The Leetcode Editorial Generator Service is a Python-based application designed to generate detailed editorials for Leetcode problems using OpenAI's language model. The service formats the problem details into a chat message template and invokes the language model to produce the editorial content.
- Automated Editorial Generation: Generate detailed editorials for Leetcode problems using OpenAI's language model.
- Customizable Prompts: Use custom system and human message prompts to tailor the editorial generation process.
- Modular Design: Clean and modular code structure for easy maintenance and extension.
-
Clone the Repository:
git clone https://github.com/mohitbansal964/leetcode-editorial-generator.git cd leetcode-editorial-generator
-
Create a Virtual Environment:
python -m venv venv source venv/bin/activate # On Windows use `venv\Scripts\activate`
-
Install Dependencies:
pip install -r requirements.txt
-
Set Up OpenAI API Key:
- Obtain your OpenAI API key from the OpenAI website.

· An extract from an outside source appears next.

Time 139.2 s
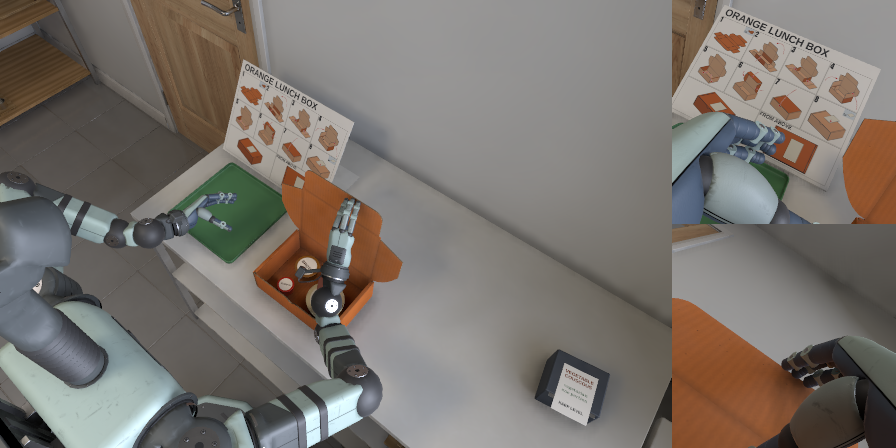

- Set the API key as an environment variable:
export OPENAI_API_KEY='your_openai_api_key' # On Windows use `set OPENAI_API_KEY=your_openai_api_key`
-
Prepare Prompt Files:
- Ensure you have the following files in the
prompts
directory:system_message_prompt.txt
: Contains the system message prompt.human_message_prompt_template.txt
: Contains the human message prompt template.
- Ensure you have the following files in the
Refer to main.py
for example code.
LEETCODE-EDITORIAL-GENERATOR-APP/
├── app/
│ ├── src/
│ │ ├── constants/
│ │ │ ├── __init__.py
│ │ │ └── constants.py
│ │ ├── models/
│ │ │ ├── __init__.py
│ │ │ └── code_info_model.py
│ │ ├── prompts/
│ │ │ ├── human_message_prompt_template.txt
│ │ │ └── system_message_prompt.txt
│ │ ├── services/
│ │ │ ├── __init__.py
│ │ │ └── leetcode_editorial_generator_service.py
│ │ └── __init__.py
│ ├── app.py
│ ├── main.py
│ └── __init__.py
├── .gitignore
├── LICENSE
├── README.md
└── requirements.txt
- Validation: Add validation to ensure that the properties in
CodeInfoModel
are set with valid values. - Serialization: Implement methods to serialize and deserialize the
CodeInfoModel
object to and from JSON. - Configuration Management: Consider using a configuration file or environment variables for better management of constants and API keys.
- Error Handling: Enhance error handling to manage potential issues such as file not found errors or API call failures.
This project is licensed under the MIT License. See the LICENSE file for details.